This is a group project from the MSc in MMSC, focused on battery modelling.
Here is a screenshot to get a taste:
- introductory meeting and presentation of available projects
- Tuesday: first meeting with Robert
- Write code to solve the ODE with a current profile as input
- Derive equations (fitting or approximate functions) for all variables to be included in the code later
- write the exact solution of the equation by hand (check if code solution is similar)
- find out how usually input is given and find a few input profiles that are interesting to examine
Status updates:
- Zella/Nick MATLAB code takes in current input and outputs Voltage over time for ECM. Zella uses polynomial fit to find Voc as a function of state of charge [U(s)]
- Need to model efficiency
- Peter looking at PyBamm--does everything. Could we get our model to do the same thing? Compare our results to PyBamm's results? Also--LTSpice circuits might be helpful for checking results/simulating behavior
- Aoibheann has looked into analytic solution--not too complicated to derive.
- Jad has looked into temperature, charge, and state of health dependence of R0, R1, and C1. 2021 paper--Jad looked at extending parameter fits from linear models to higher order models
Q's for Robert:
- How do we extend the model to incorporate varying parameters such as R0 R1 C1 etc.

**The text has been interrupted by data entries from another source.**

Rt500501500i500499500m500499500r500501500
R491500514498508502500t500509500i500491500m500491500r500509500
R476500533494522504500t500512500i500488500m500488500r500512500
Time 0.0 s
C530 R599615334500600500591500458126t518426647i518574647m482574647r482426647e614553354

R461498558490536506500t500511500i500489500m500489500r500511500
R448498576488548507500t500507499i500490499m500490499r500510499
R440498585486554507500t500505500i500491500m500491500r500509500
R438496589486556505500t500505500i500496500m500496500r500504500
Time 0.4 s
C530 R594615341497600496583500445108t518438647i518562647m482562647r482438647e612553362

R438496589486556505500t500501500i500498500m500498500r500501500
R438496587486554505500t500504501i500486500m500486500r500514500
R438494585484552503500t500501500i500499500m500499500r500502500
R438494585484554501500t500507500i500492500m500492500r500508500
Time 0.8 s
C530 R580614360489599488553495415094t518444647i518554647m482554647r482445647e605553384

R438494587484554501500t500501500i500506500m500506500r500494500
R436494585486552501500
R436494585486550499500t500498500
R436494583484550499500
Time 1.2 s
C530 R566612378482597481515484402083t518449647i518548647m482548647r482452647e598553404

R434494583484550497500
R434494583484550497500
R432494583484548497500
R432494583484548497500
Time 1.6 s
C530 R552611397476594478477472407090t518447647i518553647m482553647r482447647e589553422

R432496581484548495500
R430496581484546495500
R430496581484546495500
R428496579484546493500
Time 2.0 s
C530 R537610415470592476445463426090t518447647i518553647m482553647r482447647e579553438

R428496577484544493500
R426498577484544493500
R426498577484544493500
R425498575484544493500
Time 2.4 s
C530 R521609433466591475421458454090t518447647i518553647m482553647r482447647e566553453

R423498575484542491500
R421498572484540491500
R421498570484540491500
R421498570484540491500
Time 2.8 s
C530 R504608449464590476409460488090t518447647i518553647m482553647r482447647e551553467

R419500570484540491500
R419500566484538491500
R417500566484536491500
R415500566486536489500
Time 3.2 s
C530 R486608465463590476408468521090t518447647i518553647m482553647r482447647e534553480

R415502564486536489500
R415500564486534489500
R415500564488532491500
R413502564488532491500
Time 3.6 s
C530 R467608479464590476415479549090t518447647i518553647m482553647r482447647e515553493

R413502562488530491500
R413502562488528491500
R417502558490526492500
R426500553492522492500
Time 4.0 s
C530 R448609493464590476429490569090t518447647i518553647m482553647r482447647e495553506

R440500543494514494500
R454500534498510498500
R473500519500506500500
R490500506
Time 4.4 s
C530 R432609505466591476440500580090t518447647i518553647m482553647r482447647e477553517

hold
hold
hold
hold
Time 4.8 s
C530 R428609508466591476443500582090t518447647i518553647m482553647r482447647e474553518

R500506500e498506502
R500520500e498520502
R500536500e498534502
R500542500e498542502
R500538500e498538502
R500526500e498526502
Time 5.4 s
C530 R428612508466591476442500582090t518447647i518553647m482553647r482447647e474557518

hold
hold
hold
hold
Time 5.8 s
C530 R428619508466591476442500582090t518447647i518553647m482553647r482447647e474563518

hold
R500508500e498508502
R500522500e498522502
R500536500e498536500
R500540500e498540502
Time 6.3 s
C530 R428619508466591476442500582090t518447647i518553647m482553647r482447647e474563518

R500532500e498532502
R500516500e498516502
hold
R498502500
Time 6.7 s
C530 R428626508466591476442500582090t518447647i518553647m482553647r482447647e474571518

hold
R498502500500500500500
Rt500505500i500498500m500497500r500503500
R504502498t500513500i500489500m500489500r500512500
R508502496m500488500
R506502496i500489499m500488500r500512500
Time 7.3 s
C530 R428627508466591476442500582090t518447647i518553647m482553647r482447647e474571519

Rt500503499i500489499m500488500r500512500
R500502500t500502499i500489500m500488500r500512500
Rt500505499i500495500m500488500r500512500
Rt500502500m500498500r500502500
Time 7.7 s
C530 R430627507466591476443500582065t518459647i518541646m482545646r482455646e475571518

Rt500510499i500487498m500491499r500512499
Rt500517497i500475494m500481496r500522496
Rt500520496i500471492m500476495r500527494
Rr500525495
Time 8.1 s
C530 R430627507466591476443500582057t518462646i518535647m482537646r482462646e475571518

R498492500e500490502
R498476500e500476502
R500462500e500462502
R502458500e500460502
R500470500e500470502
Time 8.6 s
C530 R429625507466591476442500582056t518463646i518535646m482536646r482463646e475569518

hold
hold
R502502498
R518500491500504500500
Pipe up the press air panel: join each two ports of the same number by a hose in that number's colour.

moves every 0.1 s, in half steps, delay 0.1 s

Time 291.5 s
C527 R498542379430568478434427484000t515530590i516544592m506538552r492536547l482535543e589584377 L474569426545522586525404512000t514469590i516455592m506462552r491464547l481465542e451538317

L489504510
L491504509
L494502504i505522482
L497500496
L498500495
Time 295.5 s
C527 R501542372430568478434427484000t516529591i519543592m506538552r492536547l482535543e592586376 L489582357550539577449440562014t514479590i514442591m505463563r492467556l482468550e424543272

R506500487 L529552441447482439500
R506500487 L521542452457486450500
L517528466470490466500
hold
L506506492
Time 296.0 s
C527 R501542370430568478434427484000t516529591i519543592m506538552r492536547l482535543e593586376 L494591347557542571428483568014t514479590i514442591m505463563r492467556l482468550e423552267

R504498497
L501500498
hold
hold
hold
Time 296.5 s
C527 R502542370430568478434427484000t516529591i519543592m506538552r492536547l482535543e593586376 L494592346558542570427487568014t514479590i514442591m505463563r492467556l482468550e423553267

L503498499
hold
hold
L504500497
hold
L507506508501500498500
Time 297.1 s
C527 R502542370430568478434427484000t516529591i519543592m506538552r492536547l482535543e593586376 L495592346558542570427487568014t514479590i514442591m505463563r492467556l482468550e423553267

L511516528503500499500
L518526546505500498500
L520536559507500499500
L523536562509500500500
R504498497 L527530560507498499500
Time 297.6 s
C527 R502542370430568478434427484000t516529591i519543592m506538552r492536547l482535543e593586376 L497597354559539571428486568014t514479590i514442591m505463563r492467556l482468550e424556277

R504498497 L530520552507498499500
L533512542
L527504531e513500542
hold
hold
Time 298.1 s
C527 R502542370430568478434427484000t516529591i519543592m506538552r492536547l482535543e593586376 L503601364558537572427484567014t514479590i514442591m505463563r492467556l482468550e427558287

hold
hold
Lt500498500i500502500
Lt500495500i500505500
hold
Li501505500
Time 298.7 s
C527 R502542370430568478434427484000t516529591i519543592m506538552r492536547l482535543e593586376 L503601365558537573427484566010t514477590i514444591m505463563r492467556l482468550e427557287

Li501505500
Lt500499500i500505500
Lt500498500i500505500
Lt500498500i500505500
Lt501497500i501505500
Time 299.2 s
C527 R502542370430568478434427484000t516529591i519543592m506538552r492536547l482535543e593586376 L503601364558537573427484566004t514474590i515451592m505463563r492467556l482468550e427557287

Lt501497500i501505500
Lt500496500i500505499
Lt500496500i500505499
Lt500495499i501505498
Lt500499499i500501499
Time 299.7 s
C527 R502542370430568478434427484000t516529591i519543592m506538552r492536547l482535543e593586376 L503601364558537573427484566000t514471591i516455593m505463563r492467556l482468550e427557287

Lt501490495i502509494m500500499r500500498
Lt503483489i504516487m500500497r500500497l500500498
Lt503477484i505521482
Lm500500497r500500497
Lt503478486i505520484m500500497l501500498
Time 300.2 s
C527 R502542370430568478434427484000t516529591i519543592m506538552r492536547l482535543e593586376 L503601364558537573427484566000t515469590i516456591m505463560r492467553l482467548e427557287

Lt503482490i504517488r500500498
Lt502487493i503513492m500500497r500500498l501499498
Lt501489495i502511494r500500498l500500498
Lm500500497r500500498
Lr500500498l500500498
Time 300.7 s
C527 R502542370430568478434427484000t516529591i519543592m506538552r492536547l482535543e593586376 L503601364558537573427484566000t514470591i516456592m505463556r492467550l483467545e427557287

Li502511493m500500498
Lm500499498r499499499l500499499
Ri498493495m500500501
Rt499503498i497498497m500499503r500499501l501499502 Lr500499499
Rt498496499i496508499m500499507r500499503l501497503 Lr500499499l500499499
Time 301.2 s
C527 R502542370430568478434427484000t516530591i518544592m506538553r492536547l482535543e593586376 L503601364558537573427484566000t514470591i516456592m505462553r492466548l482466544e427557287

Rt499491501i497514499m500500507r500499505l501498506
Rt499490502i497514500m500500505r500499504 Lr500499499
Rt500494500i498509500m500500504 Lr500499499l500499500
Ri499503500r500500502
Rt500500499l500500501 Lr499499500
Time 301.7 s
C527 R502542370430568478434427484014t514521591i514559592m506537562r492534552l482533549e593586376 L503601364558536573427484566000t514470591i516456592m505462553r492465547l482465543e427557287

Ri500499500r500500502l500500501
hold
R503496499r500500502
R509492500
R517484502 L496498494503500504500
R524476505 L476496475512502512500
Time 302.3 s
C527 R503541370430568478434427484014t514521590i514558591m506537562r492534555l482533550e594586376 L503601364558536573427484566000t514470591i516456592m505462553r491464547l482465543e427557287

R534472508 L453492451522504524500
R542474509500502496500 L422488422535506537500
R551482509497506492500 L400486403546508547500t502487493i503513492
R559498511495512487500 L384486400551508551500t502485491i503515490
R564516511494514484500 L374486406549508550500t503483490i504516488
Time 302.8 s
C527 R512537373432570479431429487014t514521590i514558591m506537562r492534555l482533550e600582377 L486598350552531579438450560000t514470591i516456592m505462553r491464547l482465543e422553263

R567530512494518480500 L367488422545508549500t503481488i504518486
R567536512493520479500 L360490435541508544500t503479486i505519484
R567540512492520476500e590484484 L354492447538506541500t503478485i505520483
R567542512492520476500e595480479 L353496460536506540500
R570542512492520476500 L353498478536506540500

- Are linear fits sufficient for parameter finding in 2021 paper? What about quadratic?
- PyBamm comparison?
Monday: meeting cancelled.
Wednesday meeting with Robert:
- How to find R, C from pulse data--window V vs. t data by state of charge in order to create plots for R vs. state of charge and C vs. state of charge. See picture of board. HPPC or GITT data?
- Make comparisons to PyBamm? Need to make sure that are comparing same battery parameters
- Robert's ideas:
- Calendar aging --> Q (capacity) now a function of time inside integral for state of charge. Cycle aging --> Q a function of current (high currents mean that Q is lower?
- Can we use more than linear fits for parameter search? Compare to 2021 paper if we do quadratic fitting?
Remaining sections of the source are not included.